Yours in complications,
JW
The Biblioracle
When I say “mail” I mean email and tweets, but
John, WE (Feral House) have often been labeled problematic. You get the right of it, though. We published books that in the vision of Now times versus the Then times, we would not publish today. Ideas that were dangerously on the margins we felt should be understood because of their dangerous intentions have, in some cases, become mainstream. Yet we still get castigated by media and young activists because of books we published 30 years ago no longer fit into cultural norms and acceptability.
As a society, we need to relearn how to discern the difference between problematic creators and reprehensible persons. For the lit community, we need to better educate readers that exploring terrible ideas and people is not a de facto endorsement of those terrible ideas.
Thanks for taking the time to present the issue so clearly!
As always, I love hearing your take, John. A lot of this reminds me of how conservative book banners are trying to control culture--the lists of "problematic" books taken out of context, literal readings that ignore subtext or irony, the removal of books from circulation so they can't be part of an educational conversation, etc. Different folks, same tactics.
I've been watching this play out here in FL in our local school board races in horror, and there's a big part of me that wants to show up and give these people a lecture on the craft of reading, lol. But there's also another part of me that is like, wow, look how much books still matter that, in 2022, these people (and their leaders) have chosen to wage their culture war over BOOKS! (And libraries!) Of all the media, it's these old piles of paper we're yelling about?!
Not to complicate things further, but isn't it kind of miraculous--wonderful even--that books are still a valuable cultural object?
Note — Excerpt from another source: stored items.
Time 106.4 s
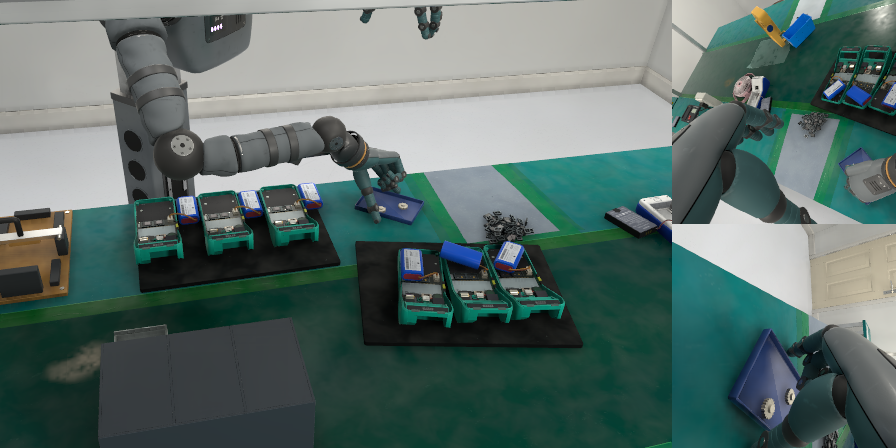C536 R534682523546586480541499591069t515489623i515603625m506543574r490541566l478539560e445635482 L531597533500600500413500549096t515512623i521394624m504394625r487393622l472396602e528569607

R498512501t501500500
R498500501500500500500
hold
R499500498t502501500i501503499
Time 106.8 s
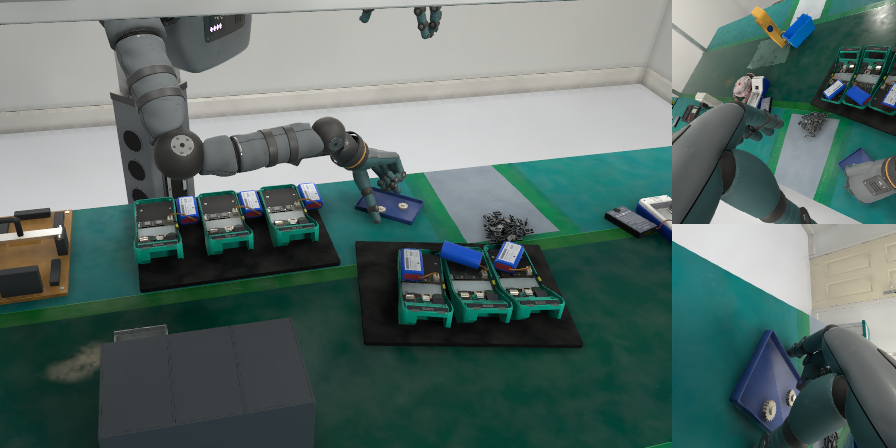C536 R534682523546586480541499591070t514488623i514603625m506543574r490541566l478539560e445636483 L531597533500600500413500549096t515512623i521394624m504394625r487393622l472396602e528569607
That they're still a site where culture is made and negotiated? That they still matter? As a book person, this makes me feel...strangely optimistic? Obviously hate emails are hella "problematic," but are the broader conversations about books on social media and in our schools kind of a sign that books are doing what they're supposed to do--inspiring conversations about ourselves and our world? ("Problematic" convos to be sure, but convos none the less!) Maybe? I hope so!